Lord of the Dance
Current inter-county football structures are stale and flawed
Sport

Current inter-county football structures are stale and flawed

WHATEVER way you look at this weekend’s final round of Allianz Football League games, there are more angles than a compass, with enough gala fixtures to call it a footballing fiesta.

Across the four divisions, 20 teams still have something to play for- between trying to secure promotion or avoid relegation. Some of that drama is perfectly encapsulated by Sunday’s Tyrone-Kerry clash in Omagh, where, unless relegation is decided by head-to-heads, the loser could go down.

On the otherhand, you could look at the final round of matches in another light. Division 2 alone is a minefield, where all eight teams are playing for something. Yet between the combined marquee games in Divisions 1 and 2, the next time there will be a similar gala line-up (barring a serious quirk during the summer) will be the All-Ireland quarter-finals on August Bank Holiday weekend - unofficially regarded as the football championship’s real starting point.

So what happens between now and then for the majority of football teams? What is it all really for? For many counties, the league is their most measurable form of progression. For a lot of counties, the league is far more important than the championship because it is a far more accurate barometer. That applies to every team in Division 4, and the majority of teams in Division 3, with the exception of Armagh.

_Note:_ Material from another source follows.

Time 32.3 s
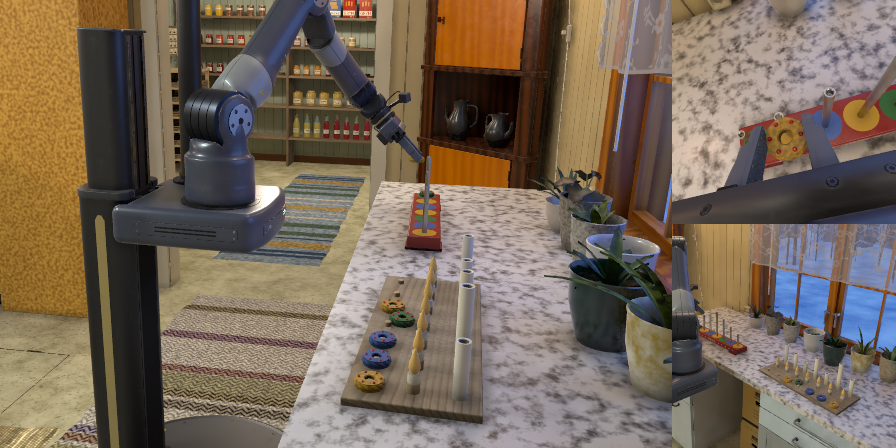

Longford are already promoted in Division 4. They will be joined by Offaly if they defeat Antrim on Sunday. That would set up a Division 4 league final meeting just three weeks before Longford and Offaly are due to meet in the championship- the prize for the winners being a Leinster quarter-final against Dublin on May 31. After they get steamrolled- which is more than likely to happen- what will be next?

The qualifiers have lost their lustre. The old novelty, where a team could get a decent draw and embark on a run, are gone. Fifteen of the 16 teams from Divisions 3 and 4 last season were eliminated before Round 4 of the qualifiers - Tipperary being the only exception. Clare narrowly lost to Kildare in Round 3, but a lot of the teams limped out of the championship. Apart from being out of their depth against stronger counties, it is understandable why some didn’t go that step further. Deep down, does it really matter between making the last 24 and the last 16? Doesn’t that kind of apathy in high summer, which is fuelled by a lack of hope more than ambition, run completely counter to the professionalism and commitment required from most county panels?

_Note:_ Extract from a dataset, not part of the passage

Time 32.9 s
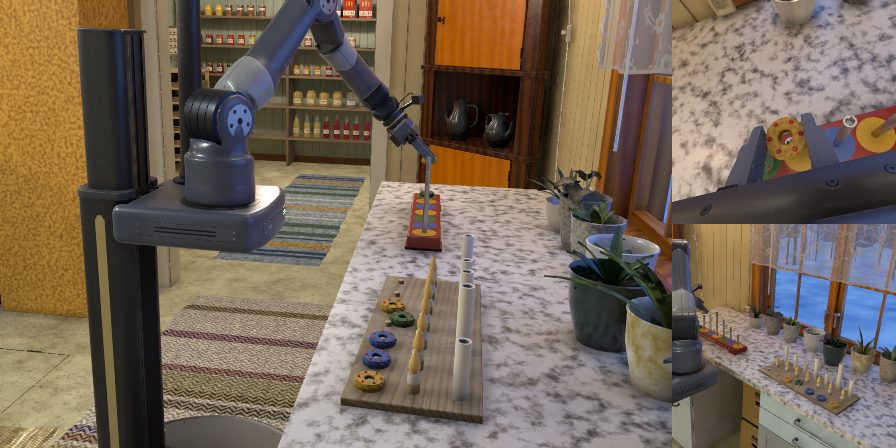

The profile of the league is mostly bound up in Division 1, even though the priority for all those teams is not to get relegated, as opposed to winning the competition. The current Division 1 is better, and far more competitive, than three of the four provincial championships. There will always be elite players and teams in every sport, but the current format is in marked contrast to the old system of Division 1A and 1B, which had 16 teams in the mix and interesting possibilities.

For seven years in a row before the system was altered in 2008, Sligo, Cavan, Roscommon, Fermanagh, Laois, Limerick, Wexford, and Kildare all reached Division One semi-finals. Football was far more democratic back then, but those counties’ prospects were enhanced at the time by the pathway to the league big-time through Division 1B.

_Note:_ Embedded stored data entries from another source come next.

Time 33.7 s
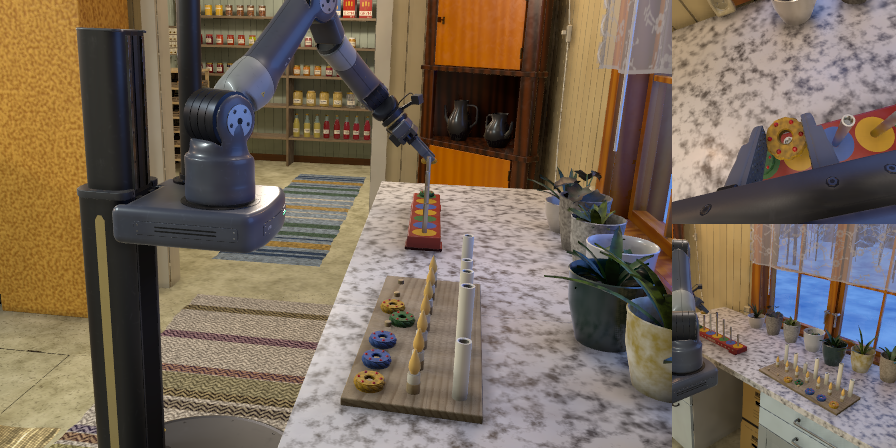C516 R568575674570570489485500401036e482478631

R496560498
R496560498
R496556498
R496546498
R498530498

Even some of the Division One teams will admit now to an element of “staleness” about the same fixtures every year. More sides are afflicted by the same issues that now exist in Division 1A of the hurling league; the manic competitiveness of the competition doesn’t allow for trying out as many new players as ideally preferred, primarily because managers are constantly looking over their shoulder, or just desperately trying to get enough points in the bag to stave off relegation.

Although the football league is condensed into a tight timeframe, which is further complicated by the U-21 championships and third level competitions, the league at least provides a programme of games, which most players are crying out for.

The league will always hold a certain place in the psyche of the GAA public compared to the championship, but the competition also showcases an equality which doesn’t exist in the current championship format. Compared with other provinces, Donegal and Tyrone’s projected path through Ulster this summer looks like a tightrope walk over a minefield while carrying a horse.

The football championship is crying out for change, but the Football Review Committee’s (FRC) motion that the provincial championships begin with eight teams in each province was lost last year. The FRC accepted that trying to radically overhaul the system wouldn’t work, but a more conventional compromise wasn’t even entertained.

A Champions League format for championship runs the risk of meaningless games as the competition progresses, but the current inter-county structures are stale and flawed. Each team needs an equal distribution of games. Some counties are barely surviving. The structures are even more inequitable and unsustainable when they are dictating so much to club fixtures, which is fostering huge apathy and enmity at club level.

The league will always be the league. The championship will always be the championship. A provincial title remains the main target for so many counties. Yet the fare on show, and what’s at stake for so many teams this weekend, still offers the example and potential of a better, and more equitable, championship system than is currently in place.